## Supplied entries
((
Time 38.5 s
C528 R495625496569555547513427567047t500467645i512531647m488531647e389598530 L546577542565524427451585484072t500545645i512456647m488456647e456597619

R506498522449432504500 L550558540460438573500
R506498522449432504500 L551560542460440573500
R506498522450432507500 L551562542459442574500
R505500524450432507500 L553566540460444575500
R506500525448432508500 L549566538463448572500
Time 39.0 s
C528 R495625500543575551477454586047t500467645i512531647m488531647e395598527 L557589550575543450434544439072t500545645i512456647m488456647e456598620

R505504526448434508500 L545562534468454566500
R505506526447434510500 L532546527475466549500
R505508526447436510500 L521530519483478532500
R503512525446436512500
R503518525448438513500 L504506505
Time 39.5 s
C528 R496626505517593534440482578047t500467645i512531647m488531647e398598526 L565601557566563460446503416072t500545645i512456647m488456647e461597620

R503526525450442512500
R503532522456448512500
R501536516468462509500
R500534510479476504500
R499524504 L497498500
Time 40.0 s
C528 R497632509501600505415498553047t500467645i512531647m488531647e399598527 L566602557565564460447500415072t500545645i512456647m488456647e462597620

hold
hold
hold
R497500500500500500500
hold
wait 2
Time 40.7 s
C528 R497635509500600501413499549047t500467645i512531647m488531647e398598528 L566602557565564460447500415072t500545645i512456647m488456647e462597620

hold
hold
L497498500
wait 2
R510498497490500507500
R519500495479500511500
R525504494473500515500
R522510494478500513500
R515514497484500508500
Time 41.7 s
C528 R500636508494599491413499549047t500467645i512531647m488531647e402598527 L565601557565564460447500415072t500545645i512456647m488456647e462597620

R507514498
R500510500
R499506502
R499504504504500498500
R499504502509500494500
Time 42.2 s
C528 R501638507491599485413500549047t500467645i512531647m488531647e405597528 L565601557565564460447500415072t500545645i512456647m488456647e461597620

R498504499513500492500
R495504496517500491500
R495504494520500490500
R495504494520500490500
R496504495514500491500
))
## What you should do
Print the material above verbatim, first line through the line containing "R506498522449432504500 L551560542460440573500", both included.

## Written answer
Time 38.5 s
C528 R495625496569555547513427567047t500467645i512531647m488531647e389598530 L546577542565524427451585484072t500545645i512456647m488456647e456597619

R506498522449432504500 L550558540460438573500
R506498522449432504500 L551560542460440573500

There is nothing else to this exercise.